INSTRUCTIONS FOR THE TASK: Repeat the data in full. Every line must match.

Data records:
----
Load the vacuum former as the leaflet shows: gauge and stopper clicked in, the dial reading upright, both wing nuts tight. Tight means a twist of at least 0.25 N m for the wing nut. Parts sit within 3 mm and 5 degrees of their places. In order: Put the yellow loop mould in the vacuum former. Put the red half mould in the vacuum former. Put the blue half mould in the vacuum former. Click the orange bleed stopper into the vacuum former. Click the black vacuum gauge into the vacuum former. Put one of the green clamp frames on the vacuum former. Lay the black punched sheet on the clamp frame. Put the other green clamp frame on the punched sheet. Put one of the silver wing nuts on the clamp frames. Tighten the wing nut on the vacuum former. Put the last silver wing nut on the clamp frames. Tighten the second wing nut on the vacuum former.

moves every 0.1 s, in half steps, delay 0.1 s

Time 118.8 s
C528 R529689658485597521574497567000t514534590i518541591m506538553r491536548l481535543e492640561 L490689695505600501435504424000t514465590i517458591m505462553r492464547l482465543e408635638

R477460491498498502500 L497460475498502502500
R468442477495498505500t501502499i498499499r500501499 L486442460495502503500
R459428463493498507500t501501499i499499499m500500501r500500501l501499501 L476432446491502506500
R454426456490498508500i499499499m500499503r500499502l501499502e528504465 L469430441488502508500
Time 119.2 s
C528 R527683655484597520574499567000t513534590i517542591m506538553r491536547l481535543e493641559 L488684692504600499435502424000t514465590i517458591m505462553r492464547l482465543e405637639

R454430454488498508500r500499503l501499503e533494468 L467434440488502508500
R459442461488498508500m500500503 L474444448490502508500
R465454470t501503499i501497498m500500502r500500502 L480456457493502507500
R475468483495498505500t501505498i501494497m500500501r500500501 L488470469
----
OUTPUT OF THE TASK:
Load the vacuum former as the leaflet shows: gauge and stopper clicked in, the dial reading upright, both wing nuts tight. Tight means a twist of at least 0.25 N m for the wing nut. Parts sit within 3 mm and 5 degrees of their places. In order: Put the yellow loop mould in the vacuum former. Put the red half mould in the vacuum former. Put the blue half mould in the vacuum former. Click the orange bleed stopper into the vacuum former. Click the black vacuum gauge into the vacuum former. Put one of the green clamp frames on the vacuum former. Lay the black punched sheet on the clamp frame. Put the other green clamp frame on the punched sheet. Put one of the silver wing nuts on the clamp frames. Tighten the wing nut on the vacuum former. Put the last silver wing nut on the clamp frames. Tighten the second wing nut on the vacuum former.

moves every 0.1 s, in half steps, delay 0.1 s

Time 118.8 s
C528 R529689658485597521574497567000t514534590i518541591m506538553r491536548l481535543e492640561 L490689695505600501435504424000t514465590i517458591m505462553r492464547l482465543e408635638

R477460491498498502500 L497460475498502502500
R468442477495498505500t501502499i498499499r500501499 L486442460495502503500
R459428463493498507500t501501499i499499499m500500501r500500501l501499501 L476432446491502506500
R454426456490498508500i499499499m500499503r500499502l501499502e528504465 L469430441488502508500
Time 119.2 s
C528 R527683655484597520574499567000t513534590i517542591m506538553r491536547l481535543e493641559 L488684692504600499435502424000t514465590i517458591m505462553r492464547l482465543e405637639

R454430454488498508500r500499503l501499503e533494468 L467434440488502508500
R459442461488498508500m500500503 L474444448490502508500
R465454470t501503499i501497498m500500502r500500502 L480456457493502507500
R475468483495498505500t501505498i501494497m500500501r500500501 L488470469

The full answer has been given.